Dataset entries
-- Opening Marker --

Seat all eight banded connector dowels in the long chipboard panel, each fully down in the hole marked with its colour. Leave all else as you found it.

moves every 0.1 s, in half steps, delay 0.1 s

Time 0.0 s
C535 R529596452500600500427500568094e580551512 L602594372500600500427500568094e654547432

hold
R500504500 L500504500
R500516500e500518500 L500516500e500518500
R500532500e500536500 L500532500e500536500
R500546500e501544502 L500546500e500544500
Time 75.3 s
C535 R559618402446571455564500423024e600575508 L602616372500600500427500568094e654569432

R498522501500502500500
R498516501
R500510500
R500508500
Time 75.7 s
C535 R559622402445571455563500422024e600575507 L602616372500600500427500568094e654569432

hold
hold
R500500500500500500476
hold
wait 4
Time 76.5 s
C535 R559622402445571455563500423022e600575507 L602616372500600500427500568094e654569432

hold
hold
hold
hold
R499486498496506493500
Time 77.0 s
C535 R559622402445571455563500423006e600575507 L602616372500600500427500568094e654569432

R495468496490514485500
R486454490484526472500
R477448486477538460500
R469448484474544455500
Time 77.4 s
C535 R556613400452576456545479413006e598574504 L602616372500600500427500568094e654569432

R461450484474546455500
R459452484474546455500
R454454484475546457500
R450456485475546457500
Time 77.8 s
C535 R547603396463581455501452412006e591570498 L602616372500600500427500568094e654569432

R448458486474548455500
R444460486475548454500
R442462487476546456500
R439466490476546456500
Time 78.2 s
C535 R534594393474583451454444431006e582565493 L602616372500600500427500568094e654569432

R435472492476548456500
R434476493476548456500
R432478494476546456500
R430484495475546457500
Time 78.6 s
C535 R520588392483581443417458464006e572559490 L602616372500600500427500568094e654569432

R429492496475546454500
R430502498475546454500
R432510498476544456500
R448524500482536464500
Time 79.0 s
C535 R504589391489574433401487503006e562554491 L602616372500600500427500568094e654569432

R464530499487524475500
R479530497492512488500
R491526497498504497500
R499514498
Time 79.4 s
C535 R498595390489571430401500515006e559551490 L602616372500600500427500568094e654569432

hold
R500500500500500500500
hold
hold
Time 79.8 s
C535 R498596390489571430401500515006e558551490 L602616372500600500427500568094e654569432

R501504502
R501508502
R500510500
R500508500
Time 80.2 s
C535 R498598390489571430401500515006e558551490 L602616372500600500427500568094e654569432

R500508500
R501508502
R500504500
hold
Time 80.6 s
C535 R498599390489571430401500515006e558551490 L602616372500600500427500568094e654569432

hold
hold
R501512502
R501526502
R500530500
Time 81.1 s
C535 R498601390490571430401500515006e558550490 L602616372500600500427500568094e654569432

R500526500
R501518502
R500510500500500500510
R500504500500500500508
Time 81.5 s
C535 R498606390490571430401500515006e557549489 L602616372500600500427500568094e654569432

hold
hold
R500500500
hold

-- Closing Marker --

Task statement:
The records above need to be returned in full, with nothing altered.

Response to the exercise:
Seat all eight banded connector dowels in the long chipboard panel, each fully down in the hole marked with its colour. Leave all else as you found it.

moves every 0.1 s, in half steps, delay 0.1 s

Time 0.0 s
C535 R529596452500600500427500568094e580551512 L602594372500600500427500568094e654547432

hold
R500504500 L500504500
R500516500e500518500 L500516500e500518500
R500532500e500536500 L500532500e500536500
R500546500e501544502 L500546500e500544500
Time 75.3 s
C535 R559618402446571455564500423024e600575508 L602616372500600500427500568094e654569432

R498522501500502500500
R498516501
R500510500
R500508500
Time 75.7 s
C535 R559622402445571455563500422024e600575507 L602616372500600500427500568094e654569432

hold
hold
R500500500500500500476
hold
wait 4
Time 76.5 s
C535 R559622402445571455563500423022e600575507 L602616372500600500427500568094e654569432

hold
hold
hold
hold
R499486498496506493500
Time 77.0 s
C535 R559622402445571455563500423006e600575507 L602616372500600500427500568094e654569432

R495468496490514485500
R486454490484526472500
R477448486477538460500
R469448484474544455500
Time 77.4 s
C535 R556613400452576456545479413006e598574504 L602616372500600500427500568094e654569432

R461450484474546455500
R459452484474546455500
R454454484475546457500
R450456485475546457500
Time 77.8 s
C535 R547603396463581455501452412006e591570498 L602616372500600500427500568094e654569432

R448458486474548455500
R444460486475548454500
R442462487476546456500
R439466490476546456500
Time 78.2 s
C535 R534594393474583451454444431006e582565493 L602616372500600500427500568094e654569432

R435472492476548456500
R434476493476548456500
R432478494476546456500
R430484495475546457500
Time 78.6 s
C535 R520588392483581443417458464006e572559490 L602616372500600500427500568094e654569432

R429492496475546454500
R430502498475546454500
R432510498476544456500
R448524500482536464500
Time 79.0 s
C535 R504589391489574433401487503006e562554491 L602616372500600500427500568094e654569432

R464530499487524475500
R479530497492512488500
R491526497498504497500
R499514498
Time 79.4 s
C535 R498595390489571430401500515006e559551490 L602616372500600500427500568094e654569432

hold
R500500500500500500500
hold
hold
Time 79.8 s
C535 R498596390489571430401500515006e558551490 L602616372500600500427500568094e654569432

R501504502
R501508502
R500510500
R500508500
Time 80.2 s
C535 R498598390489571430401500515006e558551490 L602616372500600500427500568094e654569432

R500508500
R501508502
R500504500
hold
Time 80.6 s
C535 R498599390489571430401500515006e558551490 L602616372500600500427500568094e654569432

hold
hold
R501512502
R501526502
R500530500
Time 81.1 s
C535 R498601390490571430401500515006e558550490 L602616372500600500427500568094e654569432

R500526500
R501518502
R500510500500500500510
R500504500500500500508
Time 81.5 s
C535 R498606390490571430401500515006e557549489 L602616372500600500427500568094e654569432

hold
hold
R500500500
hold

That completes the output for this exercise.